Pursuant to the terms of the Permanent Manager Agreement (“PMA”) executed in 1993 and renewed for an additional two-year term as of January 1, 2017, the General Partner receives a base fee (the “Base Fee”) for managing the Partnership equal to four percent of gross receipts, subject initially to a minimum annual Base Fee. The PMA also provides that the Partnership is responsible for reimbursement of the General Partner for office rent and related office overhead (“Expenses”) up to an initial annual maximum of $13,250. Both the Base Fee and Expenses reimbursement are subject to annual Consumer Price Index based adjustments. Effective March 1, 2017, the minimum annual Base Fee and the maximum Expenses reimbursement increased by 1.26% from the prior year, which represents the allowable annual Consumer Price Index adjustment per the PMA. Therefore, as of March 1, 2017, the minimum annual Base Fee paid by the Partnership was raised to $270,672 and the maximum annual Expenses reimbursement was increased to $21,840.

 

For purposes of computing the four percent overall fee paid to the General Partner, gross receipts include amounts recovered in connection with the misappropriation of assets by the former general partners and their affiliates.
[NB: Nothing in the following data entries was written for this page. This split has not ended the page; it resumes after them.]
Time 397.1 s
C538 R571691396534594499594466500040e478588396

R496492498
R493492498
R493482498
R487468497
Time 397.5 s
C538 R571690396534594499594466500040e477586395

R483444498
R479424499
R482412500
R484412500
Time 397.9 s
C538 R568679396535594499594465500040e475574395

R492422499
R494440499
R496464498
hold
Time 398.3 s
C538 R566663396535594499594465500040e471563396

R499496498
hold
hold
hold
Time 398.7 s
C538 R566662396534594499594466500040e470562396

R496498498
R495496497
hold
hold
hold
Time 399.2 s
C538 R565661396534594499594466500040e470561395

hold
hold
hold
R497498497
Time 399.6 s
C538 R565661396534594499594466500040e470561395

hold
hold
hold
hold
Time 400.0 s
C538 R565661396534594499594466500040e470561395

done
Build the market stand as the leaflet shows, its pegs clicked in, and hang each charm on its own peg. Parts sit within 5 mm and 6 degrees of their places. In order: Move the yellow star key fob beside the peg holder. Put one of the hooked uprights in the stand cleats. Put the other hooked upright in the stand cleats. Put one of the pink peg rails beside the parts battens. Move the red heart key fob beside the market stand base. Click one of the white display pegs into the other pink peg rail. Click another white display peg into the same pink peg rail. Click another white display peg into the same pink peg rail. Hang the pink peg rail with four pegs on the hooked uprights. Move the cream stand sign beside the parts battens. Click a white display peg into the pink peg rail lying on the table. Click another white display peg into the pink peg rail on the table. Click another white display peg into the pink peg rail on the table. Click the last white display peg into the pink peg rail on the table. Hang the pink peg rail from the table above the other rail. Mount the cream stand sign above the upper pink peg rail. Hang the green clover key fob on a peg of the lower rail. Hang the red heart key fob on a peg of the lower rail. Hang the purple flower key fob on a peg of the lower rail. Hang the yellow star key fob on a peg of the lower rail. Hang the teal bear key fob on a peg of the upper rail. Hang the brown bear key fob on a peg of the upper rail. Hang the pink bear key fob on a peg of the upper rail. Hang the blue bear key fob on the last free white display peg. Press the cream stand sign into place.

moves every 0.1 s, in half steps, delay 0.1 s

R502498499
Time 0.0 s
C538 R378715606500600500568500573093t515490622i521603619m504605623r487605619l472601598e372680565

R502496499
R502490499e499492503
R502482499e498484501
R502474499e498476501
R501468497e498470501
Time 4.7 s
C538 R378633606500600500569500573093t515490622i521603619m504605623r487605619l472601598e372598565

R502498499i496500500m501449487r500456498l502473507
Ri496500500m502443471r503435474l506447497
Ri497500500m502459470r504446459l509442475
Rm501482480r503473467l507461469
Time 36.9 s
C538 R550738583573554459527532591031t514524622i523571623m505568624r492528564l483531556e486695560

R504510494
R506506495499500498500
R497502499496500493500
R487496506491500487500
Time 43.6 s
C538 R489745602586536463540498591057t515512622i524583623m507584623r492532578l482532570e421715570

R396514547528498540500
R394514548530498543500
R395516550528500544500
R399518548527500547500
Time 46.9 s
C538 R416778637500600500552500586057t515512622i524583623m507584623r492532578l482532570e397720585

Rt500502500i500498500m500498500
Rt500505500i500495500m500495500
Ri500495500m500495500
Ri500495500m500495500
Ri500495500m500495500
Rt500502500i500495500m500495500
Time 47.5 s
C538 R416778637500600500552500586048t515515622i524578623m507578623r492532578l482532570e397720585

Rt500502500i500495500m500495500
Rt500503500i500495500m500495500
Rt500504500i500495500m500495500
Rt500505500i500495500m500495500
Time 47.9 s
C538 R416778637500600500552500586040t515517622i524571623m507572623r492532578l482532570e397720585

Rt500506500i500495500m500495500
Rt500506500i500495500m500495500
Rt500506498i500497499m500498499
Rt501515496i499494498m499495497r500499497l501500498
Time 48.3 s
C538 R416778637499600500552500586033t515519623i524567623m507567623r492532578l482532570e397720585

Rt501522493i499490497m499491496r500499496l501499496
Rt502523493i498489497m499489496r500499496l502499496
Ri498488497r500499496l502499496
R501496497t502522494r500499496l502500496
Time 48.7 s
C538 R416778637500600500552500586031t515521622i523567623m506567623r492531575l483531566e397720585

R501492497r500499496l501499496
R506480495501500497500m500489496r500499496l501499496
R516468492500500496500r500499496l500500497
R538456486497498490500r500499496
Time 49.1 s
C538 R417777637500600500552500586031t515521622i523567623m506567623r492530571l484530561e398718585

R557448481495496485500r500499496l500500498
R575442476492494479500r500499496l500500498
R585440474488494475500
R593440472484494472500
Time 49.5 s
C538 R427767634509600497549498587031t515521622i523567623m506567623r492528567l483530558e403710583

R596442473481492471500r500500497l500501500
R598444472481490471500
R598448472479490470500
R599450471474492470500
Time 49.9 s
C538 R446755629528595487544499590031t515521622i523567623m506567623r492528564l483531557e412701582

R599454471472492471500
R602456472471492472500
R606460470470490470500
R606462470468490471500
The fee received by the General Partner from the Partnership on any amounts recovered reduce the four percent minimum fee by that same amount.

 

Amounts paid and/or accrued to the General Partner and its affiliates for the three-month periods ended March 31, 2017 and 2016 are as follows:

 

    Incurred for the     Incurred for the  
    Three Months Ended March 31, 2017     Three Months Ended March 31, 2016  
    (unaudited)     (unaudited)  
General Partner                
Management fees   $ 67,106     $ 66,771  
Overhead allowance     5,414       5,387  
Leasing commissions     90,765       -  
Reimbursement for out-of-pocket expenses     2,500       2,500  
Cash distribution     -       120  
    $ 165,785     $ 74,778  

 

At March 31, 2017 and December 31, 2016, $0 and $1,242, respectively, was payable to the General Partner.

 

As of March 31, 2017, and December 31, 2016, TPG Finance Corp. owned 200 limited partnership interests of the Partnership. The President of the General Partner, Bruce A. Provo, is also the President of TPG Finance Corp., but he is not a shareholder of TPG Finance Corp.

 

As of March 31, 2017, the General Partner did not own any limited partnership interests in the Partnership. The following table identifies the beneficial ownership of Mr. Provo, the executive officer and director of the General Partner, with the General Partner controlling the affairs of the Partnership. Mr. Provo is the only person performing the functions of an executive officer of the Partnership that beneficially owns any limited partnership interests:

 

Title of

Class

 

Name of

Beneficial Owner(1)

  Amount and
Nature of
Beneficial
Ownership
    Percentage of
Class
Outstanding(3)
 
                   
Limited Partnership Interest   Bruce A. Provo   200 (2)     0.43 %

 

  (1) A beneficial owner of a security includes a person who, directly or indirectly, has or shares voting or investment power with respect to such security. Voting power is the power to vote or direct the voting of the security and investment power is the power to dispose or direct the disposition of the security.
     
  (2) Bruce A. Provo is deemed to have beneficial ownership of all of TPG Finance Corp.’s limited partnership interests in the Partnership due to his control as President of TPG Finance Corp.
     
  (3) Based on 46,280.3 limited partnership interests outstanding as of March 31, 2017.